Summary judgment motions brought by defendants in such cases are often directed, as in Keyser and the instant matter, at the second part of this inquiry: whether the protected speech was a substantial or motivating factor in the adverse employment action. In Keyser, the court of appeals determined that a plaintiff could not establish the existence of a triable issue of fact whether the speech was a substantial or motivating factor in the adverse employment action simply by producing evidence indicating that those taking the adverse employment action were aware of the speech in question. Rather, in order to survive summary judgment a plaintiff must make some further showing, by pointing to direct or circumstantial evidence indicating that the speech was a substantial or motivating factor in the adverse employment action. The Keyser court further noted that, in the absence of direct evidence, plaintiffs that have provided circumstantial evidence sufficient to preclude summary judgment have "produced evidence of at least one of the following three types." Id at 751.

First, the Ninth Circuit has determined that, in such cases, a plaintiff created a triable issue of fact when the plaintiff "produced the additional evidence that the `proximity in time between the protected action and the allegedly retaliatory employment decision' was one in which a `jury logically could infer [that the plaintiff] was terminated in retaliation for speech.'" Id, quoting Schwartzman v. Valenzuela, 846 F.2d 1209, 1212 (9th Cir 1988).
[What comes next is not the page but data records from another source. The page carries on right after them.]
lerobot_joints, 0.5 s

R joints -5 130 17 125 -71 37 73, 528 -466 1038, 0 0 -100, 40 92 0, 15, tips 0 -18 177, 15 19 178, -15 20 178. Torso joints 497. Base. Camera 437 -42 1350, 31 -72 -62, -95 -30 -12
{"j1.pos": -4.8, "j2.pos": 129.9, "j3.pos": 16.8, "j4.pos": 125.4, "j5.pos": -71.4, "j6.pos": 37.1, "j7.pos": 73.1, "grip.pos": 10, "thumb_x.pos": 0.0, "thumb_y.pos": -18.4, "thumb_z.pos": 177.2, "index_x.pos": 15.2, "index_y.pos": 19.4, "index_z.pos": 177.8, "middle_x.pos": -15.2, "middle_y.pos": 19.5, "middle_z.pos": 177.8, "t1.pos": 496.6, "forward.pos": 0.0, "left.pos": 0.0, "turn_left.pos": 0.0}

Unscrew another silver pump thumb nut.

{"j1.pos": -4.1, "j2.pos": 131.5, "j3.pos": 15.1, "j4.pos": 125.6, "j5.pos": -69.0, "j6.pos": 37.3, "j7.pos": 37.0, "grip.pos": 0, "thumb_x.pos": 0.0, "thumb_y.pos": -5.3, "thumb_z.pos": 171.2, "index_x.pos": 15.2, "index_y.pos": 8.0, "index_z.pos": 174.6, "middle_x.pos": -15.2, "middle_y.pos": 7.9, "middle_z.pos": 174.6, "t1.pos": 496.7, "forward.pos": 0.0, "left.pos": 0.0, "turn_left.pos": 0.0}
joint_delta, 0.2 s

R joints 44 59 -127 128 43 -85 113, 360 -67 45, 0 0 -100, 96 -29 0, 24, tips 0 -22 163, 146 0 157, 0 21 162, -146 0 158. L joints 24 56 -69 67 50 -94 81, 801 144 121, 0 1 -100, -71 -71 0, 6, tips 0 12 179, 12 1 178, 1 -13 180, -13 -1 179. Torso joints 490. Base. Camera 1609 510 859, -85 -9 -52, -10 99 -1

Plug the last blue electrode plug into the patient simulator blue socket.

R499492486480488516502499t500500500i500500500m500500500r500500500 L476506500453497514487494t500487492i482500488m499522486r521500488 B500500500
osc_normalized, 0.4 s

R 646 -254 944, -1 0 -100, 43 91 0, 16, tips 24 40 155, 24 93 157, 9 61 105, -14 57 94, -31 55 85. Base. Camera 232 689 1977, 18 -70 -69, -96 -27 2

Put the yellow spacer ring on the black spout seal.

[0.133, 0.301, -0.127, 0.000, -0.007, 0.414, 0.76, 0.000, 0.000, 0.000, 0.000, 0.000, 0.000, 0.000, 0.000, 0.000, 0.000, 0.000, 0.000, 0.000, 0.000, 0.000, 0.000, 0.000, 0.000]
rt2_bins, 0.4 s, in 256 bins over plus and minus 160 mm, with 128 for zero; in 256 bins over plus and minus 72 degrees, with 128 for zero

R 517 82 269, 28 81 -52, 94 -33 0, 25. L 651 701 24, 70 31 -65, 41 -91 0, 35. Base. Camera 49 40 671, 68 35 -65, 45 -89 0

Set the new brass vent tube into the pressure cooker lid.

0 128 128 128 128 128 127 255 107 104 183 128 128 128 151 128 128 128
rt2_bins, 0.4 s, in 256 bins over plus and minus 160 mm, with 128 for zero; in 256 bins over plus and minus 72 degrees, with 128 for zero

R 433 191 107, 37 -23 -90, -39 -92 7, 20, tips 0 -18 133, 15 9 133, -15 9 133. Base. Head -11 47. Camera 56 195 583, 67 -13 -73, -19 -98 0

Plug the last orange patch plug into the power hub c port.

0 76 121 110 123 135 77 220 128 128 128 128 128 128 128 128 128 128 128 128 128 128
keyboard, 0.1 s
Second, the Ninth Circuit has determined that a plaintiff created a triable issue of fact when the plaintiff "produced the additional evidence that his employer expressed opposition to his speech, either to him or to others." Id. In Schwartzman, for example, the Ninth Circuit affirmed a denial of summary judgment because plaintiff produced a memorandum from his employer "warning him that he was not authorized to speak out." Schwartzman, 846 F.2d at 1212. Third, and finally, the Ninth Circuit has determined that a plaintiff created a triable issue of fact when the plaintiff "produced the additional evidence that his employer's proffered explanations for the adverse employment action were false and pretextual." Id.
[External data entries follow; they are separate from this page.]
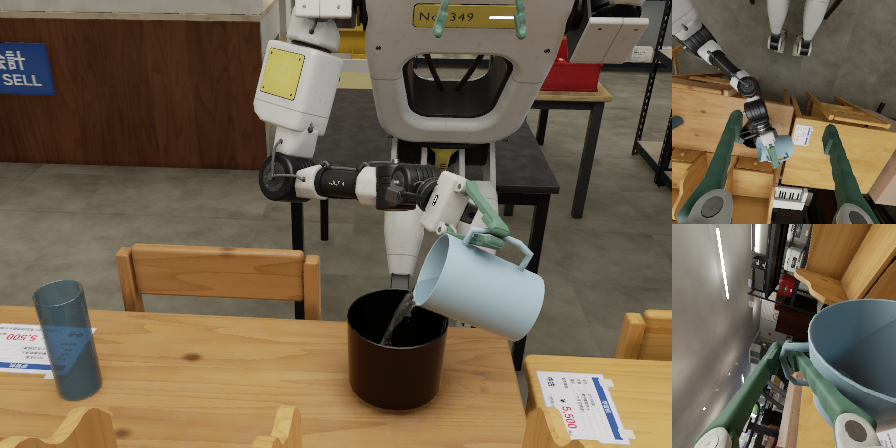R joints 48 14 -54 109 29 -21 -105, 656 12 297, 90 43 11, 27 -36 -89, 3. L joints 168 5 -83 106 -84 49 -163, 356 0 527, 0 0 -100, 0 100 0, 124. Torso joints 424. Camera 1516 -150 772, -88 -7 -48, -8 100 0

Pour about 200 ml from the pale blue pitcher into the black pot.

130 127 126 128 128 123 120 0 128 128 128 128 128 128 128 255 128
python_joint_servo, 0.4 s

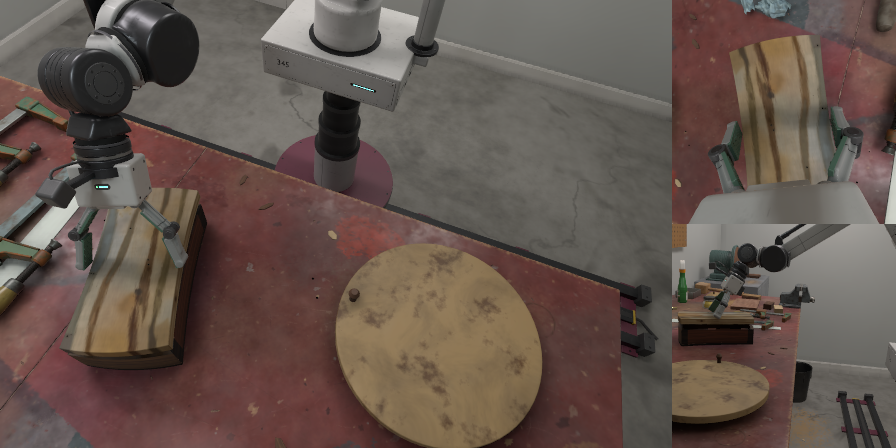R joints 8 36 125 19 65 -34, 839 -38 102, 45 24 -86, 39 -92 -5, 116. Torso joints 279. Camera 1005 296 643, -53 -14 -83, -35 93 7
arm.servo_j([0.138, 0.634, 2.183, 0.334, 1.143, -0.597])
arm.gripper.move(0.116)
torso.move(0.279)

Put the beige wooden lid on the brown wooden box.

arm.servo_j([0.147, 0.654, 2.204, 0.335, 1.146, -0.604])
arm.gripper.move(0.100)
As noted, the Keyser opinion provides a clear guide to the district court's analysis of summary judgment motions directed at claims of retaliation by government employees. If a plaintiff provides any of the additional circumstantial evidence outlined above, summary judgment for a defendant is generally inappropriate. In this case, on the other hand, the court concludes that plaintiff has "not produced any such additional evidence." Keyser, 265 F.3d at 752. Accordingly, summary judgment is appropriate.

III

The relationship between the speech and the adverse employment action must be sufficiently proximate so that a "jury could logically infer [that the plaintiff] was terminated in retaliation for his speech." Schwartzman, 846 F.2d at 1212. Two of the incidents in this case, defendant's April 1995 caseload roster review and Chun's May 16, 1995, memorandum, appear to have occurred before the relevant speech. The remaining allegedly retaliatory incidents occurred seven months to two years after the protected speech.
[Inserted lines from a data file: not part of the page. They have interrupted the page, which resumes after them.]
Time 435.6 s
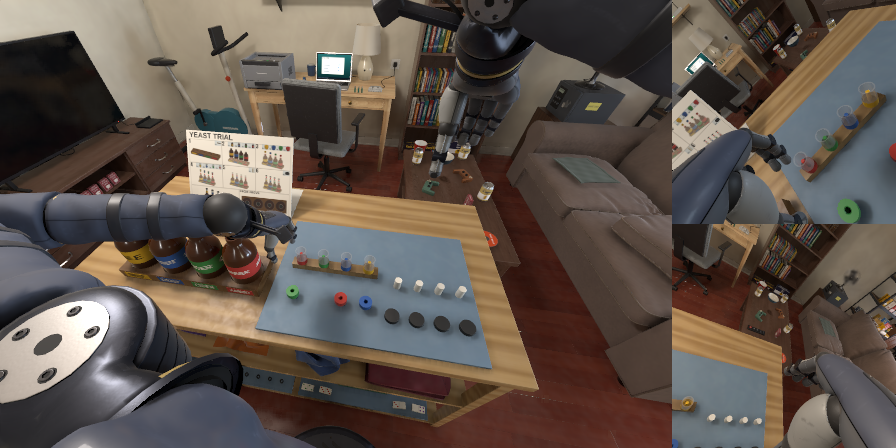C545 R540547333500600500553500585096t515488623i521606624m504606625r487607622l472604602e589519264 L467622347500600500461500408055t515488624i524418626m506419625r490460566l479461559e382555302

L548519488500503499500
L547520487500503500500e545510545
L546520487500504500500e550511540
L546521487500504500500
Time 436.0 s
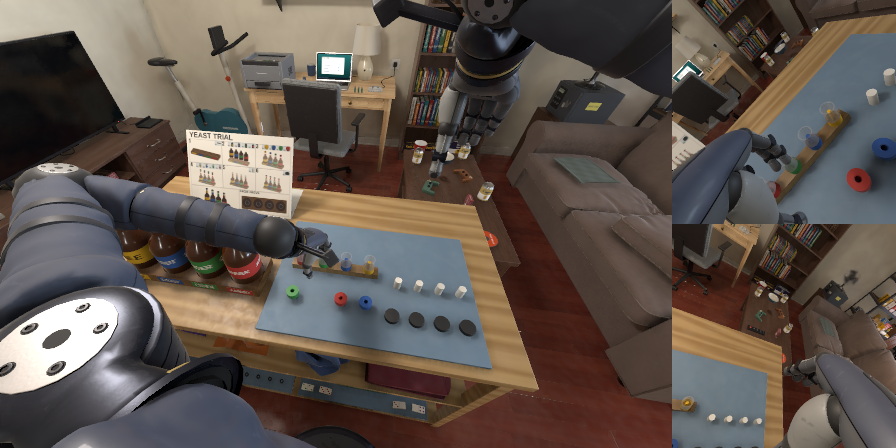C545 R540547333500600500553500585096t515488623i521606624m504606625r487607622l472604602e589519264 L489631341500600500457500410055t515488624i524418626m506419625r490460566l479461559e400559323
Plaintiff's papers are ambiguous about the timing of his comments; in fact, plaintiff seems to be studiously vague on this point. Before the hearing on defendant's motion, there did not appear to be any dispute that defendant's comments to Gaddini occurred on May 17, 1995, after plaintiff received Chun's memo. See Pl Rep to Sp Int (Doc #62, Exh C) at 2. At the hearing, plaintiff's counsel stated for the first time, although plaintiff had every opportunity to contest this point in his opposition papers, that plaintiff's statement that these comments were made in May 1995 may have been a "typo" and that the comments actually were made in April 1995, before the caseload roster review. This point is somewhat significant. After May 1995, the next adverse employment action identified by plaintiff did not occur until December 1995, almost seven months after the protected speech.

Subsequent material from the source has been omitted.